Zamanian submitted an application to demonstrate that Stanford’s Program had the clinical expertise, capacity, in-house transplant, backup from multiple services, including cardiology and anesthesiology, and having the institutional expertise, especially in pulmonary and critical care. Stanford was chosen as one of the pilot program following the rigorous application process and was site-visited in March. The result? “The PHA felt Stanford’s is what programs should aspire to be,” Zamanian says with pride in his voice. “It means a lot to us to be one of the first centers in the world to be given this designation of Comprehensive Care Center. It really validates what we have done.”

In the seven years since Zamanian became director of the Program, it has grown “from 2 physicians and 1 nurse practitioner to 5 physicians, 1 fellow trained in pulmonary hypertension, and an excellent group of nurses and staff, including research coordinators: 20 people in all. This is quite large for a rare disease.” Two of the physicians are basic scientists 80% of the time who exemplify translational medicine by bringing their lab-based discoveries to the bedside the other 20% of their time.

How does the newly-accredited Program fit into the tripartite mission of academic medical centers: patient care, teaching, and research?

Patient Care

For the approximately 100,000 patients with pulmonary hypertension in the United States, PHA accreditation means that “they can choose programs that have undergone quality measurements to be sure they have capacity and knowledge. The PHA will be collecting outcome data and eventually grading programs’ outcomes as well.”

As an example of the difference between highly qualified centers and others, Zamanian mentioned that patients are sometimes diagnosed and treated on the basis of an echocardiogram, which can misdiagnose some patients. “All patients need cardiac catheterization for a correct diagnosis. Patients who present to a PHA-qualified center will know that they are more likely to be correctly diagnosed and given the latest treatments. Being treated at an accredited center may also ease the care of PH patients, perhaps reducing their healthcare costs by eliminating inappropriate care.”

Teaching

On the educational level, what might this accreditation mean to potential fellows? First, according to Zamanian, Stanford has the only curriculum-based fellowship in the US and has graduated a total of 15 fellows; all but one who graduated in the past 7 years have gone into academic careers and have become major leaders in their field. By joining academic centers in San Diego, New Orleans, Seattle, British Columbia, New Mexico, and other locations, Zamanian says that he “feels we’ve seeded some programs of excellence that patients need in several parts of the country.” The one graduate who did not go into academics joined Actelion Pharmaceuticals and is working there to bring new therapies for PH to market.
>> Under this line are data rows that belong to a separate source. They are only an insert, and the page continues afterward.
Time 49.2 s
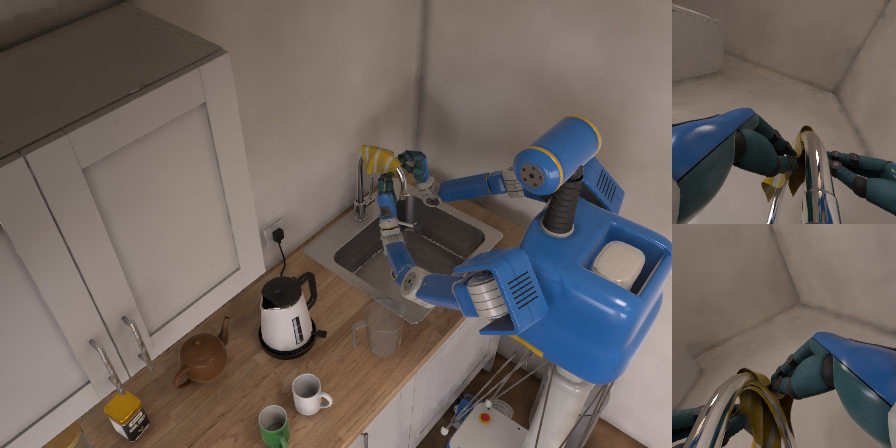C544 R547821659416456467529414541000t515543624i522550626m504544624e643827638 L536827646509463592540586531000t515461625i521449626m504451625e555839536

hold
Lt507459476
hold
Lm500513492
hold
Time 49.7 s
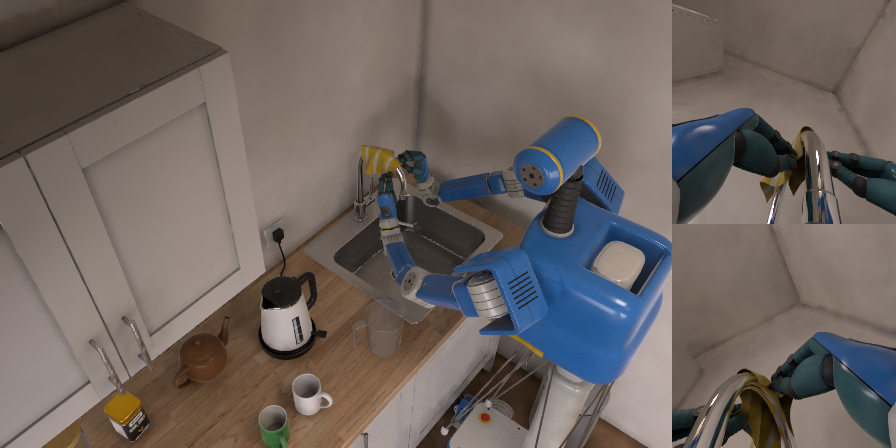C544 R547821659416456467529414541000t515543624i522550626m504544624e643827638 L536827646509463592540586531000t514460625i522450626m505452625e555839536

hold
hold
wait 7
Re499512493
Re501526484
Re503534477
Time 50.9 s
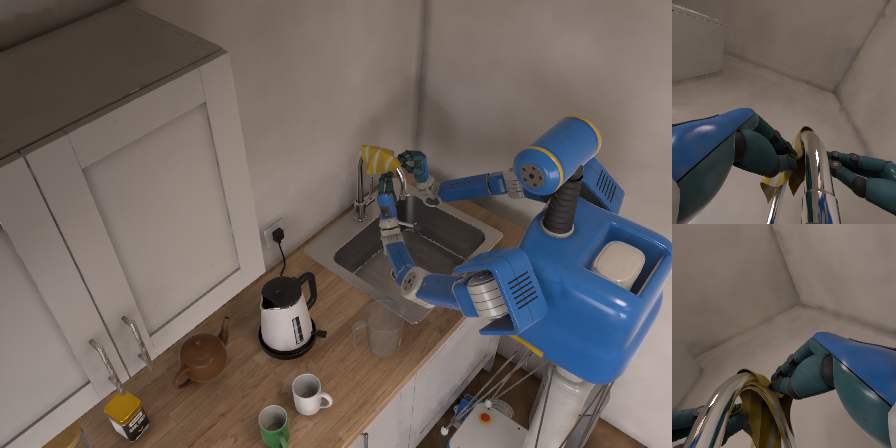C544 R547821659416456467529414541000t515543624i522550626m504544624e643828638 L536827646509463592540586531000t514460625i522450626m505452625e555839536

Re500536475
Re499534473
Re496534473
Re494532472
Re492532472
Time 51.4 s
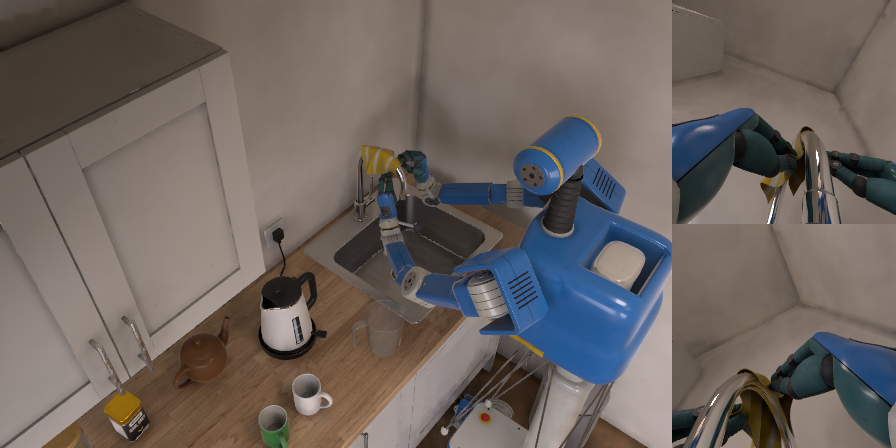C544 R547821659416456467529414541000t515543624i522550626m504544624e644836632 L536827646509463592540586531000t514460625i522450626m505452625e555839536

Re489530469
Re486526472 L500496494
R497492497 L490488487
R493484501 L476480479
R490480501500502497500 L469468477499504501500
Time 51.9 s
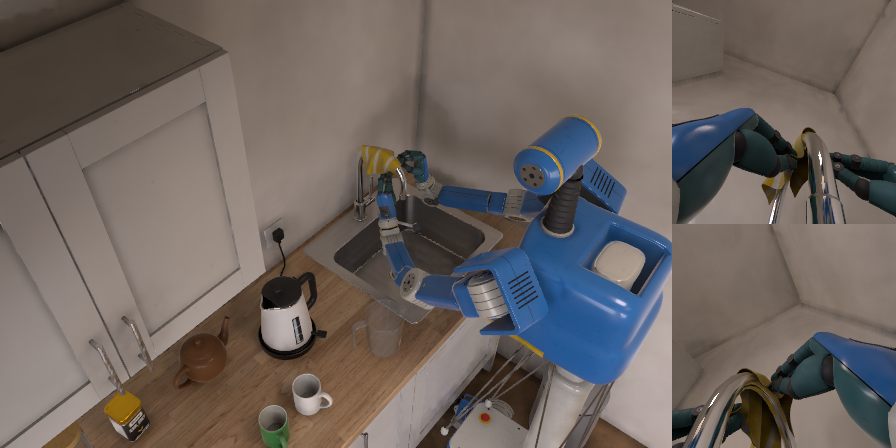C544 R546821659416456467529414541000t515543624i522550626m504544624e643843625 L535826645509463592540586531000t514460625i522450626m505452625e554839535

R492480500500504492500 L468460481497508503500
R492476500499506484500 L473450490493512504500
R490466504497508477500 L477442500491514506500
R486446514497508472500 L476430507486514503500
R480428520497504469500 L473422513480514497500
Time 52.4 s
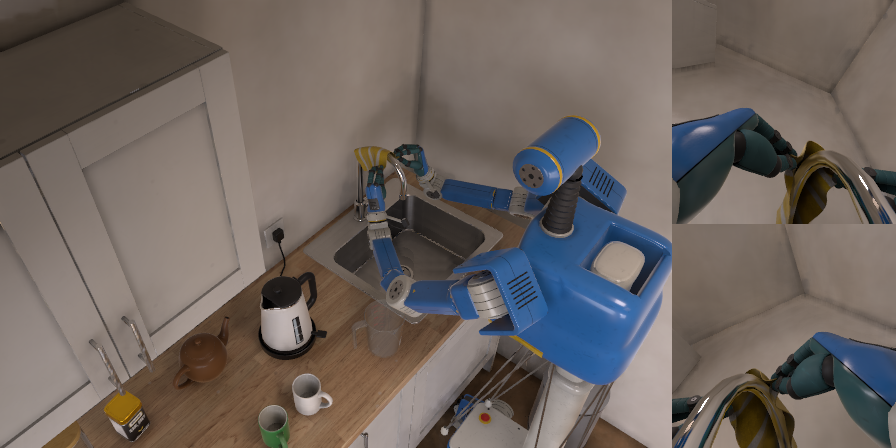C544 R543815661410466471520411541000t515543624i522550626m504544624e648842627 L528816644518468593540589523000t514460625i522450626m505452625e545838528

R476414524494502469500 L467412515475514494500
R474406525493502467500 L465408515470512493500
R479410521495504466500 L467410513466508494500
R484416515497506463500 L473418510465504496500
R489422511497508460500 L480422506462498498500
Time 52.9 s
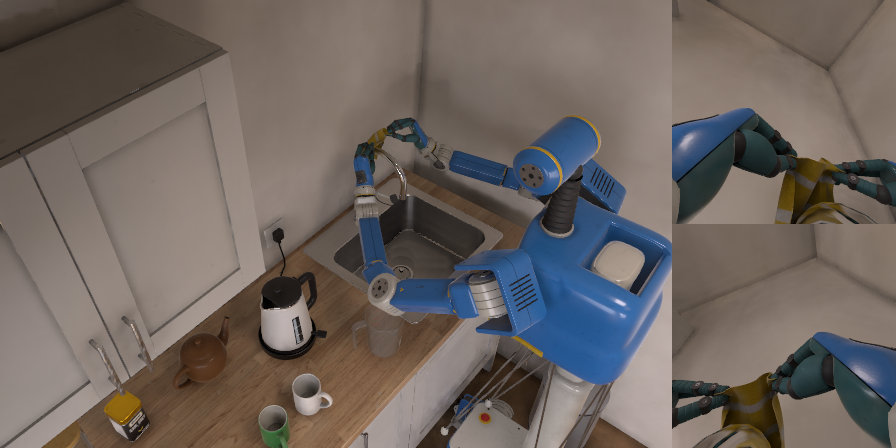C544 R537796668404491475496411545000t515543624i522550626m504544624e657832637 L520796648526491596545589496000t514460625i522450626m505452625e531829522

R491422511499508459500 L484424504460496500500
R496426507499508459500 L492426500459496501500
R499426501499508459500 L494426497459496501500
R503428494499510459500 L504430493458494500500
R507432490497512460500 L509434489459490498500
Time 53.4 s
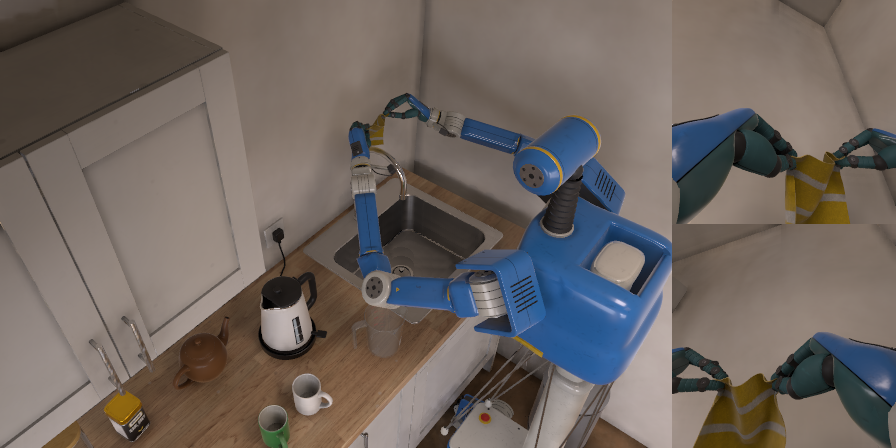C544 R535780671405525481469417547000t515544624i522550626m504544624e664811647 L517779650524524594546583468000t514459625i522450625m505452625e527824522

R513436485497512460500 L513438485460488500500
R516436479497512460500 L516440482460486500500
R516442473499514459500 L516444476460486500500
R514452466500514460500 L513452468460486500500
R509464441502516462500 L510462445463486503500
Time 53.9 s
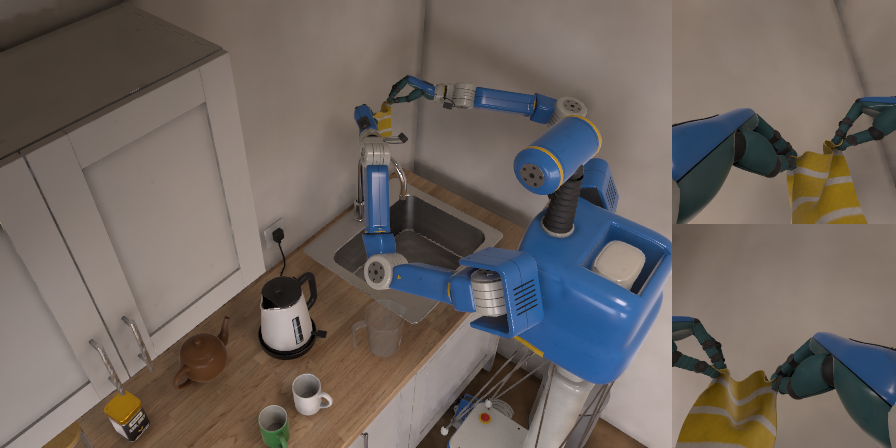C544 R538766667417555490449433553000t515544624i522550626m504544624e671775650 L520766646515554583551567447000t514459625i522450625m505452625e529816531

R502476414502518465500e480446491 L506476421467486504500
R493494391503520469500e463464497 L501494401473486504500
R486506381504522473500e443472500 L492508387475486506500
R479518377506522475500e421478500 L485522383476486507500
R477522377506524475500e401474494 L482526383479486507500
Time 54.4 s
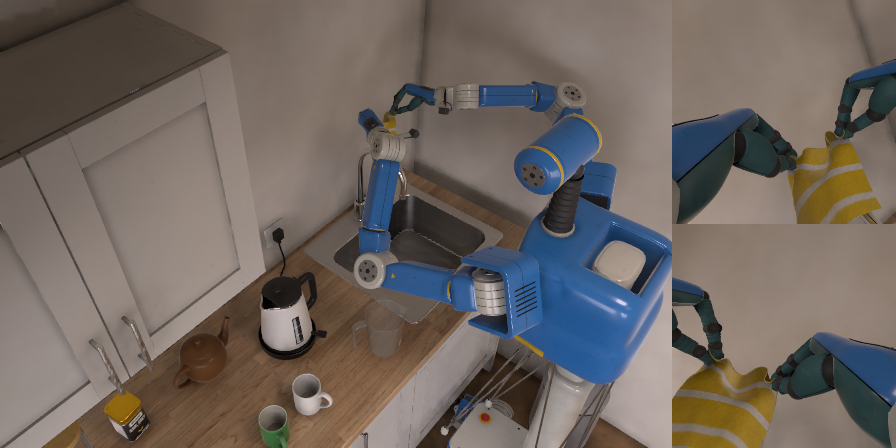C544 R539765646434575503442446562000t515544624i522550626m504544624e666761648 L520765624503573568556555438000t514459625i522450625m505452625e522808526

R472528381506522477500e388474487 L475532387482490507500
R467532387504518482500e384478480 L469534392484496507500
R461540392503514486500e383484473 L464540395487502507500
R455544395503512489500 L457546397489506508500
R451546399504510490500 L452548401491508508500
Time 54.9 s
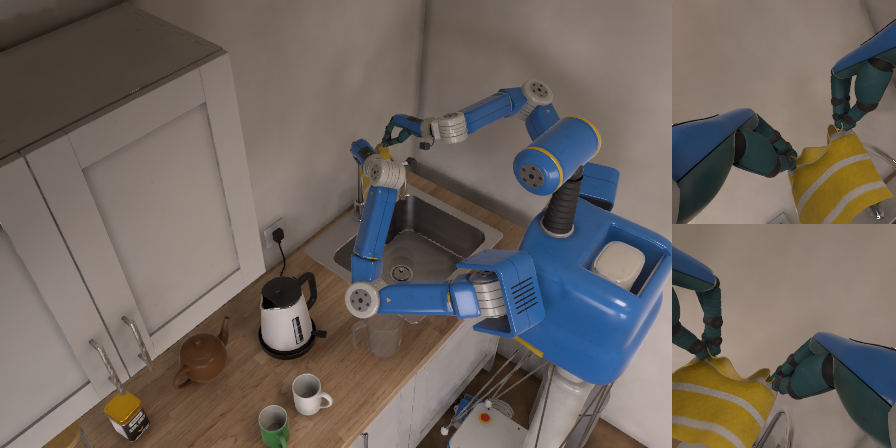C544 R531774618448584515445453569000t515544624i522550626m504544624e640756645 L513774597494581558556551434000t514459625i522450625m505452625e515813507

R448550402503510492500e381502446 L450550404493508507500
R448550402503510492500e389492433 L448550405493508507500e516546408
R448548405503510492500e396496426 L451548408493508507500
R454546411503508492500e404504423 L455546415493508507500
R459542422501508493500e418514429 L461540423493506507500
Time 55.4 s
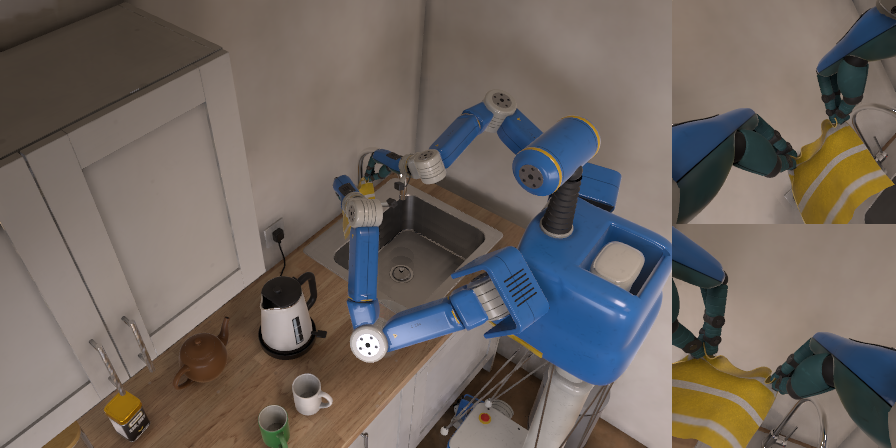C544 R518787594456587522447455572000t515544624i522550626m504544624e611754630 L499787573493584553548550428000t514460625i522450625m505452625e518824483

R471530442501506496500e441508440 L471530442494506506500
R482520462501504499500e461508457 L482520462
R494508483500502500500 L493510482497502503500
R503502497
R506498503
On another educational front, Zamanian is pursuing the approval of a new pulmonary vascular subspecialty from the American Board of Internal Medicine and the Accreditation Council for Graduate Medical Education.

Research

The third part of the tripartite mission is research. What kind of research is Stanford doing into PH, its causes, treatment, prevention, and cure?

“We do cutting-edge clinical research. I started a biobank in 2007 and we’ve collected over 20,000 samples (of blood, urine, exhaled breath) from patients so that we can study them in a transformative way. We have a database of over 1,000 patients, each having over 300 different tests captured. We have balanced our clinical trials approach. Most centers just do trials with pharmaceuticals, but we have made room to bring our own therapeutics that we have developed in the lab to the clinic.”

To Sum Up

In Zamanian’s words: “This accreditation is important to us, not only because of the regional and the national recognition, but also the realization that we are a program that personifies the things that the PHA wants to see in its top centers.”